In the structure, edge material collecting mechanisms are respectively arranged below the two supporting vertical plates and are used for collecting membrane edge materials generated in slitting; the edge receiving mechanism comprises a guide assembly, a receiving driving assembly, a winding shaft and two side vertical plates which are oppositely arranged;

the guide assembly comprises a translation sliding block, a guide roller and a spiral guide shaft, the translation sliding block is arranged between the two side vertical plates in a sliding mode, the guide roller is arranged on the translation sliding block, and the guide roller is used for guiding the membrane rim charge; the spiral guide shaft is rotatably arranged between the two side vertical plates, two staggered spiral guide grooves are formed in the spiral guide shaft, and a follow-up shaft extending into the spiral guide grooves is arranged on the translation sliding block;

the winding shaft is rotatably arranged behind the guide roller and is used for receiving the membrane rim charge transmitted by the guide roller; the material receiving driving assembly is arranged on the vertical plates on the two sides and is used for driving the spiral guide shaft and the winding shaft to rotate.

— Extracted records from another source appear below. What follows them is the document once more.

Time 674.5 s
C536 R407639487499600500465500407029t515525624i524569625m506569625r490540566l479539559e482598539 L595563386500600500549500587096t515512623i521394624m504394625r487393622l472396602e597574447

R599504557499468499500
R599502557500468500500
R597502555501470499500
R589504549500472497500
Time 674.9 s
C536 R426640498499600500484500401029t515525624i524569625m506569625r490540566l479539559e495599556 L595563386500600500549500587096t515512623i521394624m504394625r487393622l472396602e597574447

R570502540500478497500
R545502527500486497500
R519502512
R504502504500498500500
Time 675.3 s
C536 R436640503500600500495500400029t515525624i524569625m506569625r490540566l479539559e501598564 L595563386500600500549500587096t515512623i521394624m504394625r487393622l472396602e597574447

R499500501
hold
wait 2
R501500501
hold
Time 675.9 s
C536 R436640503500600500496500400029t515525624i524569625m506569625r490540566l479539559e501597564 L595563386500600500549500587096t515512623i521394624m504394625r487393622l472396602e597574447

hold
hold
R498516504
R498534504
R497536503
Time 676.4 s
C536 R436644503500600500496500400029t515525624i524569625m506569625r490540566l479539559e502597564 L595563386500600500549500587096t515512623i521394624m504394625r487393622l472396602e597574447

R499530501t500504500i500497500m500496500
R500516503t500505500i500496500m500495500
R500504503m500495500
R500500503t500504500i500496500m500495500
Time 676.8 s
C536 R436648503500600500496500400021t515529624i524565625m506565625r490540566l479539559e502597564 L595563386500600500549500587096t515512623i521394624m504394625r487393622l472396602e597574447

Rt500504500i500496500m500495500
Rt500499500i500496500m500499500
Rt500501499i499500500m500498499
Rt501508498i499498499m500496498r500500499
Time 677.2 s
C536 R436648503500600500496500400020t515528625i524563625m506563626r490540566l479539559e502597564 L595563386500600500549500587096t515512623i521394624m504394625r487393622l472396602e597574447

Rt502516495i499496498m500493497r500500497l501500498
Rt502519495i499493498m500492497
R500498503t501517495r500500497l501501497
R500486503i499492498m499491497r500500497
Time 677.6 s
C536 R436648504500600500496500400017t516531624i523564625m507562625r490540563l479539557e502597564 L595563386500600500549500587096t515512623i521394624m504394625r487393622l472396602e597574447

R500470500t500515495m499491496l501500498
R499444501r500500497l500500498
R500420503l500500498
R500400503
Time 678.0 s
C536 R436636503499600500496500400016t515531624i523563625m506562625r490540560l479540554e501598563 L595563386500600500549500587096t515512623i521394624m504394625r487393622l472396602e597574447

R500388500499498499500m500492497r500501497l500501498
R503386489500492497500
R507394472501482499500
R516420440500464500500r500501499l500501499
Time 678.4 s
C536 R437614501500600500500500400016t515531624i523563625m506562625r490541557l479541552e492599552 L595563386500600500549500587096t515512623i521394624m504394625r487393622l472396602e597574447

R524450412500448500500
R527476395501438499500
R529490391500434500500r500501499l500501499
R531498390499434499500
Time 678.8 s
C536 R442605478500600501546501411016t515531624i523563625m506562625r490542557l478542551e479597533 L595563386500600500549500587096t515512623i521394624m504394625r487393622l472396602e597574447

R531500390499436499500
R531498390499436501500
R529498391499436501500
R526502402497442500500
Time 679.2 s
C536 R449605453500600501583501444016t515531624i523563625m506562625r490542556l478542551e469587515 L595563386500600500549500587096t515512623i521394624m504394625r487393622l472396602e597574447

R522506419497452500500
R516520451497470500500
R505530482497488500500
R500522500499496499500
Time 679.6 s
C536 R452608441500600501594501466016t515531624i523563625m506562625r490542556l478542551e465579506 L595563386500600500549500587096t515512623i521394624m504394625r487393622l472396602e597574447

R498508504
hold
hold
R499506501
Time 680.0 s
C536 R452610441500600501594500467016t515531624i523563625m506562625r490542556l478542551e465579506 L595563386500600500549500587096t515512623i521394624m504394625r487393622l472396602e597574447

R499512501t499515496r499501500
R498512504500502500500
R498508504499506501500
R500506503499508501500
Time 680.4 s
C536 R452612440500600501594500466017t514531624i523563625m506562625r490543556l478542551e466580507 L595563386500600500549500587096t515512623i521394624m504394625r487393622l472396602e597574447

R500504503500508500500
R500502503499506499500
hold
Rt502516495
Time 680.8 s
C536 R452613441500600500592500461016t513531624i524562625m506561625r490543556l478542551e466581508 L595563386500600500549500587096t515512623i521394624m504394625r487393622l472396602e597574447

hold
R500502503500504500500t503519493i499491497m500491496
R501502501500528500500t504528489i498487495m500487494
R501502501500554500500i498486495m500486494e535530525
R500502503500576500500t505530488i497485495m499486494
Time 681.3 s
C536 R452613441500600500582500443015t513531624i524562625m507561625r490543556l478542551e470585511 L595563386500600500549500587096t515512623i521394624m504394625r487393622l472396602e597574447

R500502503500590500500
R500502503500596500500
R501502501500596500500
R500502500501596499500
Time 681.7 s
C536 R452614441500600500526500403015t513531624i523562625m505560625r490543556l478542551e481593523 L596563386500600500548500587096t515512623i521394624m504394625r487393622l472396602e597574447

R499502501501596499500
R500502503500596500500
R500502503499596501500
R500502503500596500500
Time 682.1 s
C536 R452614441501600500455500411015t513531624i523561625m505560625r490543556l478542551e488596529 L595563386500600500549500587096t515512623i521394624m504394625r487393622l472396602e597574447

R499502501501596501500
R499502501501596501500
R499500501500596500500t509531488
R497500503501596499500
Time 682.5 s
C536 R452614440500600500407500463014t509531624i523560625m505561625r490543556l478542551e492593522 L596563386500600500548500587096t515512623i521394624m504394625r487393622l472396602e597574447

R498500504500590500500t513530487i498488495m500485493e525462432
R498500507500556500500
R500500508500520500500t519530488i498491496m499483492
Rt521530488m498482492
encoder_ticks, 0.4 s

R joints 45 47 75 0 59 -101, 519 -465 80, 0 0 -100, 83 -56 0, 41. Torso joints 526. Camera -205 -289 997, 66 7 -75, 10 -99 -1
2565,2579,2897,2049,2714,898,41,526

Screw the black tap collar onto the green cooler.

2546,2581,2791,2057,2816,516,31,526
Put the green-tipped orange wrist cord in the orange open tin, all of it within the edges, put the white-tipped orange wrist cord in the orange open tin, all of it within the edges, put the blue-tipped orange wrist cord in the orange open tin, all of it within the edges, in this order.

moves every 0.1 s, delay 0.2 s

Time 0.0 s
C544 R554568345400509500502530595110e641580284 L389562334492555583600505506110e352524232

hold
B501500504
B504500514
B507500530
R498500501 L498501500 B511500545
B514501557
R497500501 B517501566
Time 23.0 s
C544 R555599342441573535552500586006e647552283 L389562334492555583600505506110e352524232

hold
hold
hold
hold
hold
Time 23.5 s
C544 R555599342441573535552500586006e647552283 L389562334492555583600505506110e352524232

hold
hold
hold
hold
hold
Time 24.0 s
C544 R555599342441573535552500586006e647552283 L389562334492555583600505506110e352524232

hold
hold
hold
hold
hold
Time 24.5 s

In the structure, the material receiving driving assembly comprises a power motor and a first rubber roller;

the first rubber covered roller is rotatably arranged between the two side vertical plates, one end of the first rubber covered roller is provided with a first belt wheel, the power motor is fixed on one of the side vertical plates, a motor shaft of the power motor is provided with a driving belt wheel, and a transmission belt is sleeved between the driving belt wheel and the first belt wheel.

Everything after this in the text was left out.